Ich denke an unseren Abstieg in die Granitbeißerwelt. Am Anfang der großen Seilbrücke habe ich, wenn ich mich richtig erinnere, mit dem Höhenmesser schwache Druckschwankungen bemerkt. Die müssen aber schwächer gewesen sein als das, was wir gerade gespürt haben, denn an meinen Trommelfellen habe ich nichts wahrgenommen.
Bleibt wieder etwas zum Spekulieren. Die Druckschwankungen sind real, und sie müssen ihren Ausgang in der Welt der Granitbeißer gehabt haben. Bei der Größe derselben muß ein Ereignis, das den Druck in einem solchen Volumen um einige Promille des Gesamtdruckes schwanken lassen kann, recht energiereich sein. Um was kann es sich wohl handeln? Es ist leicht nachzurechnen: Wenn in einer Höhle mit einem Volumen von eintausend Kubikkilometern der Druck um ein Promille schwankt - und der Teil der Welthöhle, den ich bis jetzt gesehen habe, umfaßt mindestens einige tausend Kubikkilometer - dann muß die Ursache etwa dem Hinzufügen oder dem Wegnehmen von einem Kubikkilometern Luft entsprechen. Das heißt also, daß das verursachende Ereignis dieser Druckschwankungen etwas von dieser Größenordnung ist.

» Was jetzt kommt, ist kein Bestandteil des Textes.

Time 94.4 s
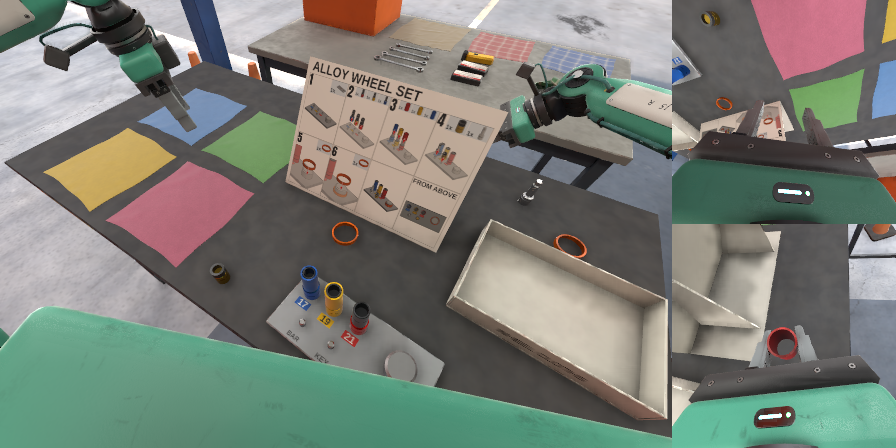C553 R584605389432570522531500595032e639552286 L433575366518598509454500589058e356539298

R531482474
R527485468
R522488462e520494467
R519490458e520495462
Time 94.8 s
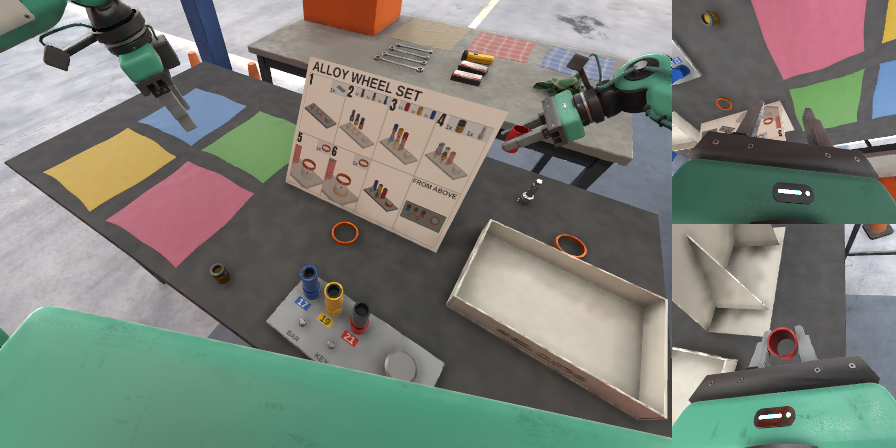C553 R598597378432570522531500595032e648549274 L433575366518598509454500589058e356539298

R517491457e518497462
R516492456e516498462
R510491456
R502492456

Andererseits können sich Druckschwankungen als Druckwellen ausbreiten, und in dem Fall sind die Druckänderungen ja nicht überall zu gleicher Zeit vorhanden. Dann ist das verursachende Ereignis weniger heftig. Genau ausrechnen kann ich aber nichts, schon auch deshalb, weil jede Ausbreitung von Druckwellen in der Welthöhle wegen deren komplizierter Geometrie schwer zu quantifizieren ist.
Als ich schlafen gehe, habe ich das Ereignis praktisch schon vergessen.